We plan to refactor the database schema for ContentHostingService in Sakai 2.4. Among the goals and objectives of that refactoring are:

  • Use arbitrary "long" integer 36-byte UUIDs as keys for relationships among tables used by CHS.
  • Totally eliminate XML.
  • Use SQL rather than Hibernate for all DB operations to support the CHS APIs (see To Hibernate Or Not To Hibernate).
  • Keep main entries for collections and resources in one table
  • Include all common properties/attributes in a main table (the CONTENT_ENTITY table) with a long integer key.
    • IN_COLLECTION (links to the containing collection)
    • ENTITY_PATH (the full path to the resource/collection within CHS)
    • ENTITY_ID (the SHA1 encoding of ENTITY_PATH)
    • ENTITY_UUID (generated by CHS; the primary key for this and other tables)
    • VERSION
    • DISPLAY_NAME (Use last "part" of ENTITY_PATH as display name instead of allowing users to partially "rename" a resource)
    • RESOURCE_TYPE (folder, fileUpload, textDocument, htmlDocument, etc)
    • CREATED_TIME
    • CREATED_BY
    • MODIFIED_TIME
    • MODIFIED_BY
    • ACCESS_MODE (grouped, site, inherited, public)
    • HIDDEN
    • RELEASE_DATE
    • RETRACT_DATE
    • HAS_PRIORITY_SORT
    • PRIORITY_SORT_ORDER
  • Include optional properties in a separate table as triples (the CONTENT_ENTITY_PROPERTIES table).
  • Include list of groups for GROUPED entities in separate table (the CONTENT_ENTITY_GROUPS table).
  • Include file-path or file-body for resources in separate table (the CONTENT_ENTITY_BODY_FILE and CONTENT_ENTITY_BODY_BINARY tables).
  • Include information about earlier versions in a separate table (the CONTENT_ENTITY_VERSIONS table).

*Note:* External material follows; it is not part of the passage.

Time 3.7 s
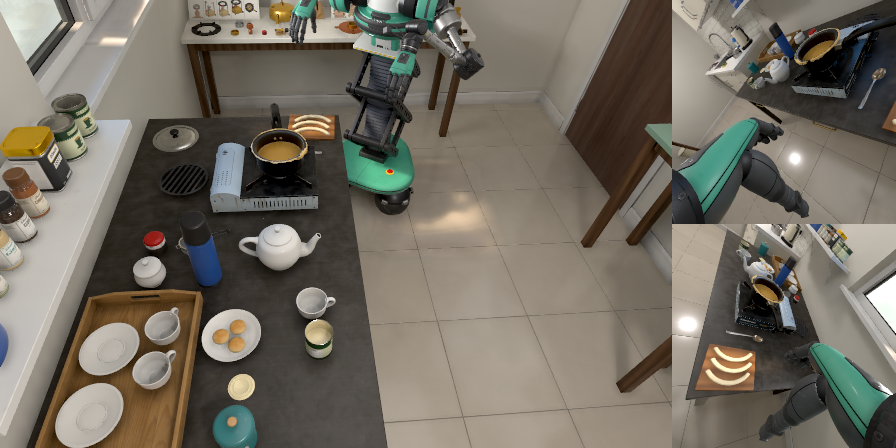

Will also need version tables for content body, probably)
  • Increase the size of ENTITY_ID ENTITY_PATH field from 255 to 1024 4096 (this is under discussion).
  • Primary key in all but CONTENT_ENTITY table is a BIGINT (long) 36-byte String, which is a UUID.
  • DB should assign those unique BIGINT keys in CONTENT_ENTITY table before we add rows to other tables.
  • Need to add indexes/constraints for common queries.
  • Promote Resource-type to field. Demote mime-type to property.

The first draft version of an autoddl file for HSQL is at "Draft of HSQL autoddl file". A revised version ("sakai_content_2_4_0.sql v2") is shown below, followed by some comments about what changed between these versions.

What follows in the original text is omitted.